The Revolutionary Guards, who followed the church, later arrested her for having a Bible in her car. Her husband signed a document promising that she would never return to the church and was released. The church advised them to seek asylum and they came to Denizli. Here Farzana began working in a beauty salon and waiting to settle in the West. source
Vahid Hakani, another Christian who now lives in Europe, did not know when he first learned about Christianity and changed his religion that it would be such a big "mistake" to convert or that even finding Christian literature would be so difficult. It took him a year to find a copy of the New Testament. Hakani, who lives in the city of Shiraz, says it was difficult to get to the only Persian-speaking home-church in the city: because the home-church was opposite an outpost of both a local intelligence agency and Iran's "morality police." Hakani says that Iranian security agencies are always monitoring house-churches, making even private worship dangerous. One day, Hakani is called and arrested. "That's when Hakani realized how worthless my life was for the mullahs in Iran."
The Ministry of Intelligence first contacted Hakani in 2008 and warned him not to communicate with the Mohabat Christian television channel, which broadcasts via satellite.

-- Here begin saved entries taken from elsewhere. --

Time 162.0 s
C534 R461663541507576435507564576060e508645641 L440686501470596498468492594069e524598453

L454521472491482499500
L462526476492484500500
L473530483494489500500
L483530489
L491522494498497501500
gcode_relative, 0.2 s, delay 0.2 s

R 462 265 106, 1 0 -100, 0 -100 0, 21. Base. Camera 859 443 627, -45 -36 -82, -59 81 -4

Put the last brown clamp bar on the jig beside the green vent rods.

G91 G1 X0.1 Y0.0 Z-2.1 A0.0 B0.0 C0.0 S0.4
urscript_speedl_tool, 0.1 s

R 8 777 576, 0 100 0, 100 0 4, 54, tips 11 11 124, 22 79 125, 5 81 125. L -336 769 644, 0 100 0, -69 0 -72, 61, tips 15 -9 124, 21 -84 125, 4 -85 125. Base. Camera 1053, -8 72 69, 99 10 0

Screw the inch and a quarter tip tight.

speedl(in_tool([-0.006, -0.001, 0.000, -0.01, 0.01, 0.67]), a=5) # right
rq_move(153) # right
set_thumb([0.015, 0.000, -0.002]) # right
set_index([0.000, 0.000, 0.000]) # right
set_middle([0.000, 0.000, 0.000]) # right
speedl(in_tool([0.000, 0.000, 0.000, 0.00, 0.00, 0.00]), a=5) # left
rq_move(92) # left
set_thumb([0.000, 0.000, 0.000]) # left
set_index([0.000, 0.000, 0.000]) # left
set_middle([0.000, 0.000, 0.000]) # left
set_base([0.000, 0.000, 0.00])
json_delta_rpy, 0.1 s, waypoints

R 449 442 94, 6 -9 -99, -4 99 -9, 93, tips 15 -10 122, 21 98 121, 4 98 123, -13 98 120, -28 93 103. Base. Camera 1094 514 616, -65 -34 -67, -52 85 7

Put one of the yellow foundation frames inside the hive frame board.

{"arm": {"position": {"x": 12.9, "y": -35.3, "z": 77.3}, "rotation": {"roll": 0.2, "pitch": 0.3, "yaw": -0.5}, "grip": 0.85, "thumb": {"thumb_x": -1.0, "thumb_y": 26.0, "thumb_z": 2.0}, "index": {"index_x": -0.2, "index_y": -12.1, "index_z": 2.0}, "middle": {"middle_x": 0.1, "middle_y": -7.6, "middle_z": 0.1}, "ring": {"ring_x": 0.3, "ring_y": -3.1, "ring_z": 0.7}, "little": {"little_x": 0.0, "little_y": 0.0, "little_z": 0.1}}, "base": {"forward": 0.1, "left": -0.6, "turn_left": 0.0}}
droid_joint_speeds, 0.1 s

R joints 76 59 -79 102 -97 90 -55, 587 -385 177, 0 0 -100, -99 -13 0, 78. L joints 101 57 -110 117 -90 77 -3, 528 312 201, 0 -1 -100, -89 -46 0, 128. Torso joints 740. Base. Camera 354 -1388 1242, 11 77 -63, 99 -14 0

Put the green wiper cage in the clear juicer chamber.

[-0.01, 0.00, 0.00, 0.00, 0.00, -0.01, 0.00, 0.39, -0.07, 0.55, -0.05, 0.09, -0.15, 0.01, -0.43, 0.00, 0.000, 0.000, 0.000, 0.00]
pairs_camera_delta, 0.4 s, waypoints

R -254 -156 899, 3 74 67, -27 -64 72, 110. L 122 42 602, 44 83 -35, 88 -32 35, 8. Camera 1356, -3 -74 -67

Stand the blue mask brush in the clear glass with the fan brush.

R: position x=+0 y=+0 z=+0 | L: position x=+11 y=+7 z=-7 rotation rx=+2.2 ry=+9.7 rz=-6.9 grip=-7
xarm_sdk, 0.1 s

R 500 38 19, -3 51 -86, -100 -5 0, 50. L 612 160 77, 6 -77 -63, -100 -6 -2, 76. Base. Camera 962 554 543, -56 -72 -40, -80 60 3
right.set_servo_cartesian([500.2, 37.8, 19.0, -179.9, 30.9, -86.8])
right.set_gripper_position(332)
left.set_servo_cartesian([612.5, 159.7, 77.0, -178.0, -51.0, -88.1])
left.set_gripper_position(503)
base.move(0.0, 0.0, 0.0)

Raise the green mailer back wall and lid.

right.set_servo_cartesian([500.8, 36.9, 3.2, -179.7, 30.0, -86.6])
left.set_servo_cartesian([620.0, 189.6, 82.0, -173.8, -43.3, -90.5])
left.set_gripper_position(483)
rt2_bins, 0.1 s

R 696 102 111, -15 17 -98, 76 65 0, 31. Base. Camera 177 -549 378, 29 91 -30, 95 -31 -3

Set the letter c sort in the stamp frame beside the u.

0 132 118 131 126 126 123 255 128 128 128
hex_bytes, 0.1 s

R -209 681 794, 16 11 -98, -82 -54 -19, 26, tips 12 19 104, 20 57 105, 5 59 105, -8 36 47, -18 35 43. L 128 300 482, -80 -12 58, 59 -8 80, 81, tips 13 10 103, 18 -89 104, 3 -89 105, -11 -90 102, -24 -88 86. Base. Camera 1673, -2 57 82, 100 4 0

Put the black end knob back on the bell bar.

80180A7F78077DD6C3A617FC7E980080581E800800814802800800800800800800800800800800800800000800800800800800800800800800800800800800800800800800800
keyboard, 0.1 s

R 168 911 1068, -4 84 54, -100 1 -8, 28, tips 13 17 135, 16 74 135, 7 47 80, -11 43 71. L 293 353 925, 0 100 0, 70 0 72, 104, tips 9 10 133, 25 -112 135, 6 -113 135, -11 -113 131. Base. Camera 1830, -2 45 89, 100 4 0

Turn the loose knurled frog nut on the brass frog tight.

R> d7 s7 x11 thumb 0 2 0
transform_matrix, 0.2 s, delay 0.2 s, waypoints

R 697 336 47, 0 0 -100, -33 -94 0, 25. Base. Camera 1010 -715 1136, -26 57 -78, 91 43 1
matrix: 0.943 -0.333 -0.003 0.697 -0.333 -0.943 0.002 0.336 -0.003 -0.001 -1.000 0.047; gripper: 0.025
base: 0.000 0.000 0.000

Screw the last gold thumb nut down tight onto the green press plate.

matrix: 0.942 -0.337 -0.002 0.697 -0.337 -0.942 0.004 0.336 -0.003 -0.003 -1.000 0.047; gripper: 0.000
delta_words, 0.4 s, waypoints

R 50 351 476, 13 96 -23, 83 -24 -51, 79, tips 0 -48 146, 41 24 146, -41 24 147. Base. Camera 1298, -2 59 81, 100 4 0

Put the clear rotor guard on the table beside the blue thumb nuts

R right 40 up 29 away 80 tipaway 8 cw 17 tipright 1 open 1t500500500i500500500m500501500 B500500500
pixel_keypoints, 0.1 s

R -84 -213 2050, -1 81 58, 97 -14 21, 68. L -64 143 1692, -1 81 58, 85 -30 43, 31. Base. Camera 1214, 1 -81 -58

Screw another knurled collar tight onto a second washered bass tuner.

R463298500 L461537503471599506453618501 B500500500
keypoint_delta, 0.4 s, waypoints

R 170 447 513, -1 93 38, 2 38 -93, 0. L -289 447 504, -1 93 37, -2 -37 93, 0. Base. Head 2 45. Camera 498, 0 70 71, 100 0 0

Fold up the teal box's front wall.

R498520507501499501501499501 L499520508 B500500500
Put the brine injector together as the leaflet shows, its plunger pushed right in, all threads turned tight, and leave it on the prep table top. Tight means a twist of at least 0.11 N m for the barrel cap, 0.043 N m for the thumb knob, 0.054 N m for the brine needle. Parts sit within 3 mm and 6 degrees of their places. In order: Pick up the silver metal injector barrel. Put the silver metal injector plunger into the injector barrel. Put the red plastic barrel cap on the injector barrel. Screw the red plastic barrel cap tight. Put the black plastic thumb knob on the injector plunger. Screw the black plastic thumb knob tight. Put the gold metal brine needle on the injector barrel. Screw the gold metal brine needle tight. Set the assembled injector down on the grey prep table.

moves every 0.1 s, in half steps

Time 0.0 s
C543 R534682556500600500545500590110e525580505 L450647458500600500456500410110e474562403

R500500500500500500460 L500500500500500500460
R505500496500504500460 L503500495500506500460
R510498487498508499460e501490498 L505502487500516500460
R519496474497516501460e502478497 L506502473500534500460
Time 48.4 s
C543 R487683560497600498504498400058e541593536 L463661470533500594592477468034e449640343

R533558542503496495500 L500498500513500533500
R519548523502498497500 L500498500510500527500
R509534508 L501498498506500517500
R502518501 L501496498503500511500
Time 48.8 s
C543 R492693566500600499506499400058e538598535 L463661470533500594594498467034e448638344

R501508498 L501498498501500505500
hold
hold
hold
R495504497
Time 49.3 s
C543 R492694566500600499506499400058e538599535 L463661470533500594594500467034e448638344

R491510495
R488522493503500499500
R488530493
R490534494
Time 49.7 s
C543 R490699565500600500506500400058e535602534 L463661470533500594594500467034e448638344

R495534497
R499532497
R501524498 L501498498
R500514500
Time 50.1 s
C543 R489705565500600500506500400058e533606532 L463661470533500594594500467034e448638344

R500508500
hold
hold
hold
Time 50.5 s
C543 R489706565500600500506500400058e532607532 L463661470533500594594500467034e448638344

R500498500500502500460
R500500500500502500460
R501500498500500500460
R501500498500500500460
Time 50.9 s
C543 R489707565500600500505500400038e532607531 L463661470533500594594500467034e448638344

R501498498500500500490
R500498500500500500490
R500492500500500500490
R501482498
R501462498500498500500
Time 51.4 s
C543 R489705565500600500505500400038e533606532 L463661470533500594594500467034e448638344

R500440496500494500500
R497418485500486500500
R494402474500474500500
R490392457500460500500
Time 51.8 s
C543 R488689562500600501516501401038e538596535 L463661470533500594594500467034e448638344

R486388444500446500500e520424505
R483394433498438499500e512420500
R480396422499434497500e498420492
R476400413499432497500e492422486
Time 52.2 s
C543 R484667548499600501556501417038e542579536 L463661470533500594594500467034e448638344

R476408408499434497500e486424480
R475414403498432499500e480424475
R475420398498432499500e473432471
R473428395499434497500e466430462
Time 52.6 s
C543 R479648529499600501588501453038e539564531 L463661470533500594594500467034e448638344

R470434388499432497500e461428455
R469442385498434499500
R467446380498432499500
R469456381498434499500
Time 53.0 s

Hakani is later arrested at a Christian meeting in 2011. The detainees knew how others were treated by the authorities, especially in the prison they were taken to, the Adelabad Prison near Shiraz, a notorious detention center. Therefore, Hakani and his other Christian brothers were afraid of how they would be treated.
It was as they expected. Detainees' basic rights were routinely denied, including the right to go out once a day or have regular phone calls with their families.
During his time in prison, Hakani goes on hunger duty twice to protest ill-treatment and rejection of medical care, resulting in gastrointestinal bleeding. When he is released after serving most of his sentence, he leaves Iran. source
Thus,
-The fundamental rights and freedoms of the citizens of the countries who changed their religion in Iran were violated,
-They were subjected to constant pressure by the mullah regime, they were arrested, and as a last resort they had to migrate from the country,
It is safe to say that it is of great importance that this issue is constantly kept in the attention of the world public opinion.